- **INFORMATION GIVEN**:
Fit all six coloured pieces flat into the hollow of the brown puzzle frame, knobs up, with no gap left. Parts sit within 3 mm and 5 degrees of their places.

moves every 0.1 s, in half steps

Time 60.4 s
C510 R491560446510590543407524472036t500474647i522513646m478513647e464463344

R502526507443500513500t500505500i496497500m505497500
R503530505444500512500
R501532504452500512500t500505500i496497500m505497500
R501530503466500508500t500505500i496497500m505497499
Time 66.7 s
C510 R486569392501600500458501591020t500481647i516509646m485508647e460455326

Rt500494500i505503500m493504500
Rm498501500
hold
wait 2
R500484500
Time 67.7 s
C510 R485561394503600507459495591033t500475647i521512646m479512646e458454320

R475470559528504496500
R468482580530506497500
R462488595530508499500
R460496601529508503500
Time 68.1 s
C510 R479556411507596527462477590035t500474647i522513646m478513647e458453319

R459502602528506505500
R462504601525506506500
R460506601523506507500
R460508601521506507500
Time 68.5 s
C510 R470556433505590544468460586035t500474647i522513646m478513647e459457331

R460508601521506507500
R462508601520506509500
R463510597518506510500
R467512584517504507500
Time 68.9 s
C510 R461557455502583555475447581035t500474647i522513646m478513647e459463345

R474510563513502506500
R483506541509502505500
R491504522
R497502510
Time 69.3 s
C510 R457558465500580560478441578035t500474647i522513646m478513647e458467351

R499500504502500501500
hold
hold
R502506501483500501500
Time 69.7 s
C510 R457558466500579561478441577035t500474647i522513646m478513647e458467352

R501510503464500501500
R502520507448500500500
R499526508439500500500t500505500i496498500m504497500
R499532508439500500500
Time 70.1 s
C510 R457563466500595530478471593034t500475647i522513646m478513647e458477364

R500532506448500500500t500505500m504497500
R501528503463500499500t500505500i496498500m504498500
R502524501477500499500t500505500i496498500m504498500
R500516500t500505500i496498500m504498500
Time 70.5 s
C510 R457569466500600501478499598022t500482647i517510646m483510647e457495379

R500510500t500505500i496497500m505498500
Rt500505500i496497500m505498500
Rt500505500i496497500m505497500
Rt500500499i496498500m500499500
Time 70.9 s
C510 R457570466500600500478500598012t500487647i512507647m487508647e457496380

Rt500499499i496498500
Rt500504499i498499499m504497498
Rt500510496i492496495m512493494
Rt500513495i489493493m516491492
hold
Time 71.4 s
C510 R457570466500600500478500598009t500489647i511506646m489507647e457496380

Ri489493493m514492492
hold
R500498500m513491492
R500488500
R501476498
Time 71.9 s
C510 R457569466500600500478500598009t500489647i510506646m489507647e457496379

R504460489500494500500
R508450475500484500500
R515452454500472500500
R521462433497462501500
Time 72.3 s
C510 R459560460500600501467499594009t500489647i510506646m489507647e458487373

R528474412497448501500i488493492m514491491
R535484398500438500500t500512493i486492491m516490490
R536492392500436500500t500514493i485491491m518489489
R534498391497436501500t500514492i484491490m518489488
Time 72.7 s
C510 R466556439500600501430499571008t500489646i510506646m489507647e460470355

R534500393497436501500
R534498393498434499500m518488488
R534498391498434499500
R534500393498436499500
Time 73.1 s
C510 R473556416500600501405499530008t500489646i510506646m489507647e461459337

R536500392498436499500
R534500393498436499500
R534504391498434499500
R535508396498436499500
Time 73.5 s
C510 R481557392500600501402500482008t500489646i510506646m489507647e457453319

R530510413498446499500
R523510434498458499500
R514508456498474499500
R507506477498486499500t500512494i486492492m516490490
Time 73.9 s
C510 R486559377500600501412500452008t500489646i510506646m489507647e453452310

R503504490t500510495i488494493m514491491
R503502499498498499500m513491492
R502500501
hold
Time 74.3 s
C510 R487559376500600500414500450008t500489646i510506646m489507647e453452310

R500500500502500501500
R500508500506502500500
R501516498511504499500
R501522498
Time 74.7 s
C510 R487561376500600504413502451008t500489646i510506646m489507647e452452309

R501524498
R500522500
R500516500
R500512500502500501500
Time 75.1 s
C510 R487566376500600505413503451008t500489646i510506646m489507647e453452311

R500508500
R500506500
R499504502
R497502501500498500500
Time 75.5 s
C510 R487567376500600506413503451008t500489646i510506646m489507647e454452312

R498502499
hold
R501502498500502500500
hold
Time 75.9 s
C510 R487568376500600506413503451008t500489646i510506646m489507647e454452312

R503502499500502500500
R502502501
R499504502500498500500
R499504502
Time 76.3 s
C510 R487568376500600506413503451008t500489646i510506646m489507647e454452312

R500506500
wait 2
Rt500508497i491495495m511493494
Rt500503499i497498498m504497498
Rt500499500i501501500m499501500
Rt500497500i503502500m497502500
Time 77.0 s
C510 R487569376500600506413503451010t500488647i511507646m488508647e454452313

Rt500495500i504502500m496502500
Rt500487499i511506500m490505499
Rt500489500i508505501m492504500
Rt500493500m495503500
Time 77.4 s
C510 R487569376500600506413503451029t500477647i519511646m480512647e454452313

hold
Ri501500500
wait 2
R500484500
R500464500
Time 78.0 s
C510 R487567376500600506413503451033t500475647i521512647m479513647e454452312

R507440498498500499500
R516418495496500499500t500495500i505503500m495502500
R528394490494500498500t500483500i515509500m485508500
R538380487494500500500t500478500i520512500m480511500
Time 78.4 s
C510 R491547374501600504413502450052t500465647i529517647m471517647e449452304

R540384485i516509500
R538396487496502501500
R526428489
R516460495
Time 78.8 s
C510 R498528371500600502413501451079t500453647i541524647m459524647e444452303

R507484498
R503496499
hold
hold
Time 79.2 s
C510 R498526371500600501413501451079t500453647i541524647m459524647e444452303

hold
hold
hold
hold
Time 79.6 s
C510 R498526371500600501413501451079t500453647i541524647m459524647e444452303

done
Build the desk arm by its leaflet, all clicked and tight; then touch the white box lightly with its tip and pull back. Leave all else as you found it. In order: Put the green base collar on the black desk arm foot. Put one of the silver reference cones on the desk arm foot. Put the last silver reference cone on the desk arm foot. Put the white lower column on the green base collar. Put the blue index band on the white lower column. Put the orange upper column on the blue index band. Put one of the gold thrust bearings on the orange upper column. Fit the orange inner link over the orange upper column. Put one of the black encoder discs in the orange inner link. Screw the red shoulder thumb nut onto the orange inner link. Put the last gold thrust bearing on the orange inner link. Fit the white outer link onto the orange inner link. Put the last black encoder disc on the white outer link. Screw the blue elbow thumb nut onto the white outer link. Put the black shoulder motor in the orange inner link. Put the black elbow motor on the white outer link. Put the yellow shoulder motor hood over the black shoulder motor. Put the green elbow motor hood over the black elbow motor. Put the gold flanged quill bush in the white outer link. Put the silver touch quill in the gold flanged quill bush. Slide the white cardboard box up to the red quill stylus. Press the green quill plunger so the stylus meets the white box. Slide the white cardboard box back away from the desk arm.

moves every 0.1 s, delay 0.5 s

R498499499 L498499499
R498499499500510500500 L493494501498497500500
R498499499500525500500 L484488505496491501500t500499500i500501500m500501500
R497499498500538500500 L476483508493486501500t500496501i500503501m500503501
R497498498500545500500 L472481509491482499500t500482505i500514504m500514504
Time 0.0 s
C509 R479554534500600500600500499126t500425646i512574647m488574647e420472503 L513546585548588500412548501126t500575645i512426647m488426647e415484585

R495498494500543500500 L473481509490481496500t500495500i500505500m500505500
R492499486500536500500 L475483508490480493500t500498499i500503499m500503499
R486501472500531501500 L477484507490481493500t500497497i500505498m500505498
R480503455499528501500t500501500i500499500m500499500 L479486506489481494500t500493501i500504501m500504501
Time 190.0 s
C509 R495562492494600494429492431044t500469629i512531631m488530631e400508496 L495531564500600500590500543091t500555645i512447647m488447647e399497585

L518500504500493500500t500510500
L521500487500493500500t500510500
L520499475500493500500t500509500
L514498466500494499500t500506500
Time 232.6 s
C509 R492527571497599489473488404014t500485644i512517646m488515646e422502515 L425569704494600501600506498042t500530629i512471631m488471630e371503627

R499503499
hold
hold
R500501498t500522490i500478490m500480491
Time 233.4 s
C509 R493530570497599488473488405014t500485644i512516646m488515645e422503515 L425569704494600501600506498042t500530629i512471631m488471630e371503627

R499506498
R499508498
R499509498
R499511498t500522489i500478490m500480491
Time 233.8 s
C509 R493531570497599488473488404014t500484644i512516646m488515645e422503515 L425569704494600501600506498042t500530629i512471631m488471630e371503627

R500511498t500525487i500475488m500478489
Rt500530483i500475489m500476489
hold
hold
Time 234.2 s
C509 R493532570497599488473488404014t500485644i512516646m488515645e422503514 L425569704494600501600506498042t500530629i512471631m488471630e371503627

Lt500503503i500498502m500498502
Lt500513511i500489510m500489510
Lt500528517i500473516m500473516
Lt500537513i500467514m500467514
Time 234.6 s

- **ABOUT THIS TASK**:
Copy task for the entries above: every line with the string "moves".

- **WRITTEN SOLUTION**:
moves every 0.1 s, in half steps
moves every 0.1 s, delay 0.5 s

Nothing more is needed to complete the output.